Uzun zamandır Apple hayranı olarak, şirketin beni gerçekten rahatsız eden bir tasarım tercihi var ve bunun yaklaşan iPhone 16 serisiyle geri döneceğini umuyordum. Parmak izi sensöründen bahsediyorum.
Görüyorsunuz, Face ID’nin bir cihazın kilidini açmanın tek yolu olmasıyla ilgili biraz sorunum var, yani oldukça sınırlı. Ayrıca Apple’ın, iPhone 8’den beri bu özelliği tamamen kaldıran tek büyük telefon üreticilerinden biri olması da ilginç. Karar, iPhone X ile kullanıcılara mümkün olduğunca fazla ekran sunmak için ana düğmenin kaldırılmasıyla birlikte alındı.
Teoride bu, tüm akıllı telefonların parmak izi sensöründen yoksun olması gerektiği anlamına gelmelidir, ancak bu tam olarak doğru değildir. Örneğin, RedMagic 9 Pro gibi, ekran alanına tecavüz etmeden özelliği korumanın bir yolunu bulan birkaç güncel Android telefonu denedim. Bu nedenle, yenilikçiliğiyle ünlü bir şirket olan Apple’ın özelliği tamamen kaldırması şaşırtıcıdır.
Face ID’nin sorunu nedir?
Face ID ile ilgili en büyük sorunum bazen beni tanımaması. Bunun nedeni, ışığın gözlüklerimden yansıması, çok karanlık olması veya ön lensi tıkayan çok fazla yağmur olması olabilir (İngiltere’de yaşıyorum – çok yağmur yağıyor). Bu sorunları çözmek zordur, özellikle yağmurda, çünkü yağmurda pin girmeye çalışmak da aynı derecede can sıkıcıdır. İşte Touch ID’nin işe yaradığı nokta, bu dış etkenlerin bazılarına karşı güçlü bir karşı koyma aracı olmasıdır.
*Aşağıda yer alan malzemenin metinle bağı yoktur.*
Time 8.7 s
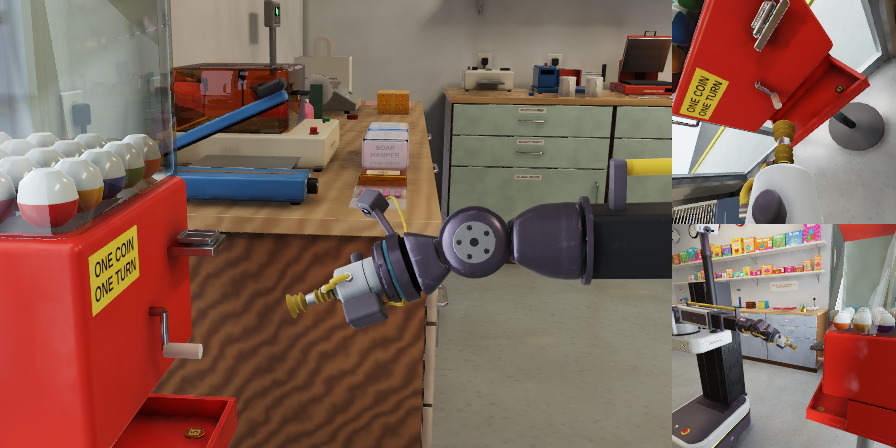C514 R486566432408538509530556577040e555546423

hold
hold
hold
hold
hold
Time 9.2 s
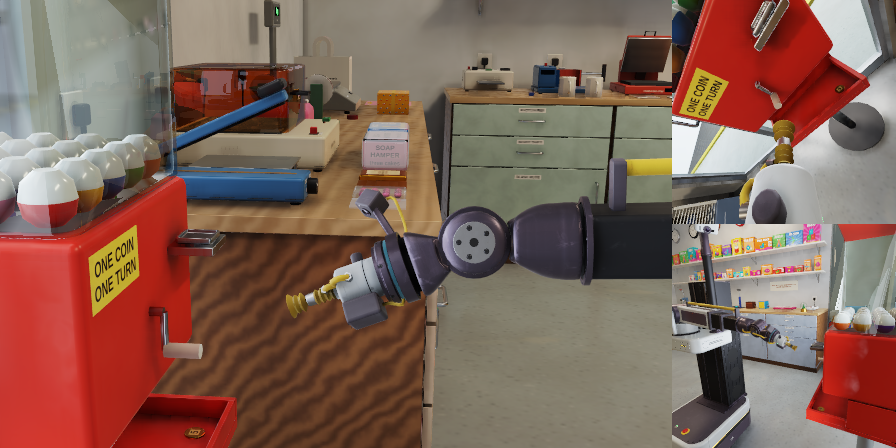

Touch ID’nin bir avantajı daha var, AI hackleme girişimlerine karşı daha etkili. Yakın zamanda ilk iOS trojanının banka hesaplarına girmek için yüz verilerini çaldığı bir sorun yaşandı. Ancak, Touch ID’de böyle bir şey olmuyor ve fiziksel bir bileşen gerektirmesi dışarıdan kırılmasını çok daha zorlaştırıyor. Mükemmel olduğunu söylemiyorum ama tartışmasız her ikisine sahip olmak birini çıkarmaktan her zaman daha güvenli olacaktır.
Ekran alanını kaldıran bir düğmenin eklenmesiyle ilgili aynı şikayet var. Ancak, Apple’ın sensörü bir kasaya yerleştirdiği son patent de dahil olmak üzere bu sorunu aşmanın birkaç yolu var. İlki en bariz olanı, düğmeleri Google Pixel 5a gibi cihazın yanına veya arkasına eklemek veya yan tarafa yerleştirmek. Son seçenek ekranın altına eklemek olurdu ancak ekran altı sensörlerinin biraz kaprisli olduğunu ve her zaman çalışmadığını düşünüyorum.
Touch ID daha iyi güvenlik sunmaktan daha fazlasını yapabilir
Apple’ın bu özelliği telefonlarından tamamen kaldırmasını, ancak iPad’de tutmasını ve hatta MacBook’a bile getirmesini her zaman tuhaf bulmuşumdur. Apple’ın en taşınabilir cihazlarının diğerleri kadar güvenliğe sahip olmaması her zaman tuhaf gelir. Ayrıca, bu özelliğin iPhone 16’ya veya hatta iPhone 17’ye getirilmesinin başka bir avantajı olacağına inanıyorum.
Birçok söylenti, iPhone 16 serisinin iPhone 15 serisinden ayıracak çok fazla dış tasarım değişikliğine sahip olmadığını gösteriyor. Yapay zekaya odaklanılması sayesinde donanımların çoğu en azından aynı olmasa bile karşılaştırılabilir. Bu nedenle Apple, cihazı tüketicilere satmak için elinden gelen her türlü farklılığa atlamak zorunda. Parmak izi sensörlerinin eklenmesi en büyük değişiklik olmayabilir, ancak en azından bir şey!
Parmak izi sensörünün geri dönüşünü yakın zamanda görmemiz pek olası olmasa da, en azından iPhone 17’de görmeyi umduğum bir şey. Biraz zaman alabilir, ancak Apple’ın ışığı göreceğini düşünüyorum — veya bu durumda dokunuşu.
Touch ID’li bir telefona sahip olma ihtimali düşük olsa da, iPhone 16, iPhone 16 Pro ve Apple Watch Series 10’u içerecek olan yaklaşan Apple Eylül etkinliği için bir dökümümüz var.